Unter die Proxemik fallen Aspekte der Territorialität, des persönlichen Raumes
und der interpersonellen Distanz sowie Fragen der Ausrichtung und Sitzanordnung
(vgl. Hargie und Dickson 2004). Wir wollen an dieser Stelle lediglich auf die
interpersonelle Distanz eingehen. Wegbereiter für die Erforschung der interpersonellen
Distanz war der Anthropologe Edward T. Hall. In Bezug auf den persönlichen
Raum und die interpersonelle Distanz unterscheidet Hall (1966) vier Kategorien
der Face-to-Face-Interaktion (s.
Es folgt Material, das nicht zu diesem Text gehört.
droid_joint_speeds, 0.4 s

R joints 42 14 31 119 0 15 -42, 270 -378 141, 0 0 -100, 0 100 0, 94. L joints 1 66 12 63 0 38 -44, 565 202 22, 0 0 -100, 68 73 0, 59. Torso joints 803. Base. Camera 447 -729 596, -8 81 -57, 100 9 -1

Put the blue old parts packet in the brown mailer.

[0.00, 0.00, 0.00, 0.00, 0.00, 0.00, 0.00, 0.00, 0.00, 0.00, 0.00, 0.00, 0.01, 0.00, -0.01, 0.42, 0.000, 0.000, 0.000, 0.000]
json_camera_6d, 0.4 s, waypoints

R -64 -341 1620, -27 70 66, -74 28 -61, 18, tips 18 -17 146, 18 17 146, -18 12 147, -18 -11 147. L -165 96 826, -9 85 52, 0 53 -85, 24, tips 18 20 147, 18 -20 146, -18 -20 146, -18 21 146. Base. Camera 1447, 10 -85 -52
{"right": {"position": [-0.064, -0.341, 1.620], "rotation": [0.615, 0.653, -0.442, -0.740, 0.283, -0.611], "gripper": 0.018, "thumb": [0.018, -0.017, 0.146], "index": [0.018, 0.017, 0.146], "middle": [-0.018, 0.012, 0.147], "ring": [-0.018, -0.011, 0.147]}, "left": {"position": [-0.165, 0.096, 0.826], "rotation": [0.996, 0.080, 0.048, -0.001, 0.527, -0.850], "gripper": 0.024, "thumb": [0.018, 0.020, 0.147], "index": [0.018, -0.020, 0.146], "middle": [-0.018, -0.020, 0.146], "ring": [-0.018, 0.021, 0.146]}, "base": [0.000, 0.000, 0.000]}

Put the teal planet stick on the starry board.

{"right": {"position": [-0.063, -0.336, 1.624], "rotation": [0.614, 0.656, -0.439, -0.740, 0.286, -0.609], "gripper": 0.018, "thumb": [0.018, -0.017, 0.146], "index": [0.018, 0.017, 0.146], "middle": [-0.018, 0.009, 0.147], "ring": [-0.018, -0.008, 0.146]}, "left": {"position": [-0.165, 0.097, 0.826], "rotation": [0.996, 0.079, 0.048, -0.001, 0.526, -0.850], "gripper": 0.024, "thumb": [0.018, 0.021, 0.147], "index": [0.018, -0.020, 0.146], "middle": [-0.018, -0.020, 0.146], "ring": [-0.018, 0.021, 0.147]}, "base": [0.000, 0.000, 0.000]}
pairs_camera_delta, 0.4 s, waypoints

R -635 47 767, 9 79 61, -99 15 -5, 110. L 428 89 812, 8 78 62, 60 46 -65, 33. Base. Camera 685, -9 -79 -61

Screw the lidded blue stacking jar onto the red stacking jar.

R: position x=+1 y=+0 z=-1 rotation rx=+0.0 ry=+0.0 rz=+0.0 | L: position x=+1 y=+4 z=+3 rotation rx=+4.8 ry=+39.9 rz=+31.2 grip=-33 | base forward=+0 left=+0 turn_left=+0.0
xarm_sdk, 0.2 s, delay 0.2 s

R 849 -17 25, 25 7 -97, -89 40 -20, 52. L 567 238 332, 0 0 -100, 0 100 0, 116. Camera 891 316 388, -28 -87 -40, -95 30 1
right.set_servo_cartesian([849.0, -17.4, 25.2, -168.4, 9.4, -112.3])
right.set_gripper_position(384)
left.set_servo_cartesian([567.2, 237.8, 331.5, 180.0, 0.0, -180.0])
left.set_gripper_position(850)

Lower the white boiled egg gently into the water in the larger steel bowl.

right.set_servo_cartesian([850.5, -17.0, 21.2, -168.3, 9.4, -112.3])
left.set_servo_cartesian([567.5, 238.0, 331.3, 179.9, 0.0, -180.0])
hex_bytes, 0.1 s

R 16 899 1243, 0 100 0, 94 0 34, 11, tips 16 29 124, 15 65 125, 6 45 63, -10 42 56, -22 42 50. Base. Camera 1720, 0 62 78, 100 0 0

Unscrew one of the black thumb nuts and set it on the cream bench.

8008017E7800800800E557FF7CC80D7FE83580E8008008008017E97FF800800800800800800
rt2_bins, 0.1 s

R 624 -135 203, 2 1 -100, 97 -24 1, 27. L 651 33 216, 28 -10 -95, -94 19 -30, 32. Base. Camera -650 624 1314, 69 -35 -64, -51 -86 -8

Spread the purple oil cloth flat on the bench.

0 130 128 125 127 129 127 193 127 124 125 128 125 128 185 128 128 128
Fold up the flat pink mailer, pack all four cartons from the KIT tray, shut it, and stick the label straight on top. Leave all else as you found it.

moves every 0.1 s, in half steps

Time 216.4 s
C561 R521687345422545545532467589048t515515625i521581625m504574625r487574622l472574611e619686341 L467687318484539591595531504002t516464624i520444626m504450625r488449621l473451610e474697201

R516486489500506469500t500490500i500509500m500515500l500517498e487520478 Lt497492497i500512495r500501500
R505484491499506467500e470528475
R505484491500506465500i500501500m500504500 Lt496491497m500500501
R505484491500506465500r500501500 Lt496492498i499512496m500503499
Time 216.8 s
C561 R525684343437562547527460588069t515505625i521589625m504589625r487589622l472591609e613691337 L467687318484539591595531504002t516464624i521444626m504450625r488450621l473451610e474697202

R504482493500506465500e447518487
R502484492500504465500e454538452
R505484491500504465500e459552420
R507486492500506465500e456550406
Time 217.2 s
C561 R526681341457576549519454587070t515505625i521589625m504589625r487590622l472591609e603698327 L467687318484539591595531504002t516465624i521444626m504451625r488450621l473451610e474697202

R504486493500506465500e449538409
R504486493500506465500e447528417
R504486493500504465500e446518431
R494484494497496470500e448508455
Abb. 4.3):
• Die intime Distanz von ca. 15 bis 45 cm drückt Vertrautheit (z. B. Schutz, Liebe)
aus und ist für sehr enge FreundInnen und die Familie reserviert.
• Die gesellig-persönliche Distanz von ca. 45 cm bis 1,20 m deutet auf eine enge
Verbindung hin und ist typisch für informelle Gespräche mit befreundeten und
bekannten Personen.
• Die soziale Distanz von ca. 1,20 bis 3,70 m markiert berufliche und unpersönliche
Interaktionen.
• Die öffentliche Distanz schließlich variiert zwischen ca. 3,70 m und der Sehbzw.
Hörweite. Sie dient dem öffentlichen Sprechen, bei dem man die Zuhörenden
nicht zwingend erkennen muss (z. B. große Versammlungen).

Hall betonte, dass er diese Kategorien aufgrund von Beobachtungen an weißen


NordamerikanerInnen aus dem Mittelstand entwickelt hatte. Mitunter werden diese
Kategorien dennoch als kulturübergreifend gültig dargestellt. Andere Kulturen
haben jedoch ein anderes Erleben interpersoneller Distanz. Menschen aus arabischen
und südeuropäischen Kulturen interagieren in geringerer Distanz (Watson
1970; Watson und Graves 1966). Demnach kann Halls Kategorisierung als Daumenregel
im westlichen Kulturkreis hilfreich sein, kann aber keinesfalls kulturübergreifend
gelten.
Nicht nur die Kultur, auch andere Faktoren haben einen Einfluss darauf, aus
welcher Distanz kommuniziert wird. In einer Untersuchung von Altman und Vinsel
(1977) stellte sich heraus, dass die meisten Menschen sitzend oder stehend in
bestimmten Distanzen interagieren: Sie führen Interaktionen, bei denen sie stehen,
eher in intimer oder gesellig-persönlicher Distanz. Interaktionen, die sitzend vonstattengehen,
werden eher in sozialer oder öffentlicher Distanz vollzogen. Demnach
steht interpersonelle Distanz nicht nur damit in Zusammenhang, mit wem wir
aus welchem Anlass kommunizieren, sondern auch damit, ob wir es sitzend oder
stehend tun.
In einer Studie von Six et al. (1983) zeigte sich zudem, dass der Bekanntheitsgrad
und das Geschlecht der Anwesenden für die subjektive Dichtewahrnehmung
und das Wohlbefinden wichtiger sind als die Anzahl der Anwesenden per se. Demnach
entscheiden auch die Bekanntheit und das Geschlecht der Beteiligten, ob sich
eine Person in der Nähe der anderen wohlfühlt oder nicht.